Related to the idea of remaining competitive in the workplace, Atkinson (2008) found that male cosmetic surgery patients reframed cosmetic procedures from a passive act to an active endeavour and a form of masculine character building. Interestingly, the men Atkinson interviewed also described cosmetic procedures as “a vehicle for fitting in [and a] technique for building self-esteem” (ibid: 75). Moreover, the male cosmetic surgery patients indicated the desire for a ‘socially common body’ and emphasised that they wanted to “fade into the crowd as a ‘regular’ guy” (ibid). This wish for a ‘normal’ body can be found across cosmetic surgery marketing messages and in women’s accounts of undergoing cosmetic procedures (e.g. see Fraser 2003; Mendelson 2013; Orbach 2009; Woodstock 2001).

Notes

  • 1 H. G. Liddell &C R. Scott. ‘A Greek-English Lexicon’, 9th ed., digitised by the Perseus Project.
  • 2 The cosmetic surgery industry also grew substantially before 2003; however, the British Association of Aesthetic Plastic Surgeons (BAAPS) started recording the number of surgical procedures conducted in the UK in 2003.
  • 3 Breast implants produced by the French company Poly Implant Prothese (PIP) were banned in 2010 as it transpired the implants were manufactured with unapproved (industrial-grade) silicone gel. In 2012 the Poly Implant Prothese (PIP) breast implants: Final report of the Expert Group, led by former NHS Medical Director Sir Bruce Keogh, was published. This report highlighted the unsafe nature of the implants, noting that they are “significantly more likely to rupture or leak silicone than other implants” (Department of Health 2012: 1).
  • 4 According to the International Society of Hair Restoration Surgery (2015: 10), 85% of all hair restoration surgery patients are male.
  • 5 Personal correspondence with Dr Greg Williams (10 January 2017).
  • 6 In Belgium, for example, advertising for cosmetic procedures was (re)banned in 2014. Moreover, France banned the advertising of cosmetic procedures in 2005. However, despite the bans, it has proved impossible to counter marketing on the Internet, “which [makes] regulation difficult at a time where most advertising is done online” (Nigel Mercer, former president of BAAPS, quoted in Tungate 2011: 208).
  • 7 As no official documents have been released for the Cosmetic Surgery (Standards of Practice) Bill, the transcript of the ‘Motion for leave to bring in a Bill’, which was put forward on 19 October 2017, was used here.

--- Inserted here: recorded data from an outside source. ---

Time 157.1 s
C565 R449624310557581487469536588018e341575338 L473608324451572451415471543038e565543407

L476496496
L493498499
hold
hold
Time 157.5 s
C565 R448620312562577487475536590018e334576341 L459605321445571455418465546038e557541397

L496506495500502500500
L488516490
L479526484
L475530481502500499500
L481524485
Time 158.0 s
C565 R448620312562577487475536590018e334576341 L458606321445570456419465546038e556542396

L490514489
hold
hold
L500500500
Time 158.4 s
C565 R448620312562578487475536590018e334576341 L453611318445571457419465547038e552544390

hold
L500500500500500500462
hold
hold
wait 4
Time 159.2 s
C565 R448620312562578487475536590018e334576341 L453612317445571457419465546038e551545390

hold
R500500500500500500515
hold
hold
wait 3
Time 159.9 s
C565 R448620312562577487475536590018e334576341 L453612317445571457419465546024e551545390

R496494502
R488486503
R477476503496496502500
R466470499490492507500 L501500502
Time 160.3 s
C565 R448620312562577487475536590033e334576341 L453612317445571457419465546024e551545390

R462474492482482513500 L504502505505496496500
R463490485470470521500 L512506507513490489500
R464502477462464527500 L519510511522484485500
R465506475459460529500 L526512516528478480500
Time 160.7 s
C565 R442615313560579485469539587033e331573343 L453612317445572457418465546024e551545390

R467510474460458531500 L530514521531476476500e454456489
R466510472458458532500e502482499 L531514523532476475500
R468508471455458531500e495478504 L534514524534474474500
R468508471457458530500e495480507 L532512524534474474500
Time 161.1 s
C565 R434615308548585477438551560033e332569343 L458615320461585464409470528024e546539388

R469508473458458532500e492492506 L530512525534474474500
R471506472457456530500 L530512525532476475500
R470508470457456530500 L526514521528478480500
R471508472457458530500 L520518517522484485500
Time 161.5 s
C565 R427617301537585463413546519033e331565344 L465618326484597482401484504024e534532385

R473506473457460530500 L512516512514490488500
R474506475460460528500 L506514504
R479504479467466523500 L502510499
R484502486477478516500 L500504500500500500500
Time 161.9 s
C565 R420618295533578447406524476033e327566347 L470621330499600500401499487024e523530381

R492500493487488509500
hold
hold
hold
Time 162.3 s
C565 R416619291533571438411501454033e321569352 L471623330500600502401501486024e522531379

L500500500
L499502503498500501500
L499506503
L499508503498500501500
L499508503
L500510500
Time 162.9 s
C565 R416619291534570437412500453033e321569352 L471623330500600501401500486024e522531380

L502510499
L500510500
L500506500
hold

  • 8 The NHS is available to all UK residents and is free to access (except for some charges relating to prescriptions, optical services, and dental services). For details on how the NHS is funded, see www.kingsfund.org.uk/projects/nhs- in-a-nutshell/how-nhs-funded
  • 9 See for example the controversy surrounding Josie Cunningham’s breast enlargement, which was financed by the NHS (cf. Winter 2013).
  • 10 It is worth noting here that in one study, conducted by Harris-Moore (2014: 18), the medical side of non-invasive procedures was foregrounded. Although this result was surprising, Harris-Moore offered the explanation that by drawing on cosmetic surgery, the non-invasive procedures were imbued with a sense of effectiveness and “powerfulness”.
  • 11 Currently anyone in the UK can administer non-surgical cosmetic procedures such as Botox injections, chemical peels, and laser hair removal (see Save Face’s “Laws and regulations for the non-surgical cosmetic industry”).